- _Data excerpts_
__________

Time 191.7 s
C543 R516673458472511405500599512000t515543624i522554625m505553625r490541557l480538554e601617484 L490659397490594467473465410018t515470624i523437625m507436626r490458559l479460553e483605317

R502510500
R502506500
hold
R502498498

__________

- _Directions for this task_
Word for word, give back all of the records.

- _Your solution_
Time 191.7 s
C543 R516673458472511405500599512000t515543624i522554625m505553625r490541557l480538554e601617484 L490659397490594467473465410018t515470624i523437625m507436626r490458559l479460553e483605317

R502510500
R502506500
hold
R502498498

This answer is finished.